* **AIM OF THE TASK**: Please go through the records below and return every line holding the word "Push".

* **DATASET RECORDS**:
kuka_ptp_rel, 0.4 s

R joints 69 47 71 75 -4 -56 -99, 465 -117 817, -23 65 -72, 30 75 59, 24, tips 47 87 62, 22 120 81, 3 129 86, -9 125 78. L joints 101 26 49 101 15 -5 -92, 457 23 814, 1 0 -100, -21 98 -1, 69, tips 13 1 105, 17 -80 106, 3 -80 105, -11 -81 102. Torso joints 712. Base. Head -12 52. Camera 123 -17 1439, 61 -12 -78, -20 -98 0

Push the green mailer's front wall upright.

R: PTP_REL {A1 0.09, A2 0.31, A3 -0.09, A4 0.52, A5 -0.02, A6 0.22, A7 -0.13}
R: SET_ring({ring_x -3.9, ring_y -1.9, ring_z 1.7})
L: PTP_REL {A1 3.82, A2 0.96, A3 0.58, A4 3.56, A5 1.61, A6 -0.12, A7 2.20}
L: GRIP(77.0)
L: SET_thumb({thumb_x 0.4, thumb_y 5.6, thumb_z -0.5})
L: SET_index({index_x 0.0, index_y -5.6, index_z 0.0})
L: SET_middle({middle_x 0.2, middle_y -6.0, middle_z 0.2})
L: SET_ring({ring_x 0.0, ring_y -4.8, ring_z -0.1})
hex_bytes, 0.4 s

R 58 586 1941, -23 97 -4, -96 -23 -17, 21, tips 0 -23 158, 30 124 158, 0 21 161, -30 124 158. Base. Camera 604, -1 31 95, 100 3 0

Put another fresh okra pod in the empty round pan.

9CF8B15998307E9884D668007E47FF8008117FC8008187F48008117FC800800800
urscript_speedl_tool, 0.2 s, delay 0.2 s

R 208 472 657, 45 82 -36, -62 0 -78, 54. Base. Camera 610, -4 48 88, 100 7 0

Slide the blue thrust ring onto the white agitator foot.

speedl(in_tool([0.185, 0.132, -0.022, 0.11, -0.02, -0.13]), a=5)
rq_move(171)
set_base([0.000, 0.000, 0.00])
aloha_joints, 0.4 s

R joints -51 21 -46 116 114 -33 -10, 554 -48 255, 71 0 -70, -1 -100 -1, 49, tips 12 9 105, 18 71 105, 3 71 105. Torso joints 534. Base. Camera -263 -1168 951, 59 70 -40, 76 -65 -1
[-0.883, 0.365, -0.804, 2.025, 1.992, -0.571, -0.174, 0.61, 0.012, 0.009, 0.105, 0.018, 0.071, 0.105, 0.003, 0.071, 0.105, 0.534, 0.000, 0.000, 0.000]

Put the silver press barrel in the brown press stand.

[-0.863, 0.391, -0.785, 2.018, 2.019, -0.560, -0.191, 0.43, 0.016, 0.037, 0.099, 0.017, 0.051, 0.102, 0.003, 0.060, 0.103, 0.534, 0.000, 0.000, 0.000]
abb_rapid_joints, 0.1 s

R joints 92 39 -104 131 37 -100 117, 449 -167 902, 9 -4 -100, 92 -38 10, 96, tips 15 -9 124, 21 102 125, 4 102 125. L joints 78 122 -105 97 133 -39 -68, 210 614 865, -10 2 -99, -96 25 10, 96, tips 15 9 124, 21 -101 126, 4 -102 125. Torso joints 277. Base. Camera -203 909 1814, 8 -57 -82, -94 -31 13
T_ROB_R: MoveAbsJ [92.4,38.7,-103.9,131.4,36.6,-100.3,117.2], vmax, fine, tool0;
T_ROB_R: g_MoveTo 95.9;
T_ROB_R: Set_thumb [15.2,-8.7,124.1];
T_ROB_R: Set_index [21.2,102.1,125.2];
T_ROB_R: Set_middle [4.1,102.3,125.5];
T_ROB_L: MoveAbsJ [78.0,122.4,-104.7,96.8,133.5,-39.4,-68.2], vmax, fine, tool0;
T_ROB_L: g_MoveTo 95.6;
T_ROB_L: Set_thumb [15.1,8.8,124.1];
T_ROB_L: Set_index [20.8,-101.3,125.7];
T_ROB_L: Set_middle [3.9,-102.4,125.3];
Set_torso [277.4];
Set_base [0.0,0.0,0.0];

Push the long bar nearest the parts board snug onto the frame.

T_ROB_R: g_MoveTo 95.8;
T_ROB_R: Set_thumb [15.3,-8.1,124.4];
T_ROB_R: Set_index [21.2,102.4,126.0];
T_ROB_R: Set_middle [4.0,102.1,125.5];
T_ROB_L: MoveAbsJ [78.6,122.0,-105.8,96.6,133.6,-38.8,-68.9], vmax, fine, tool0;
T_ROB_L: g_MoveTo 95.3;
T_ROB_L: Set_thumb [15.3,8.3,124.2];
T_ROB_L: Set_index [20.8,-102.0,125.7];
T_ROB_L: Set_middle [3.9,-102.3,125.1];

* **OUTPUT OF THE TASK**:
Push the green mailer's front wall upright.
Push the long bar nearest the parts board snug onto the frame.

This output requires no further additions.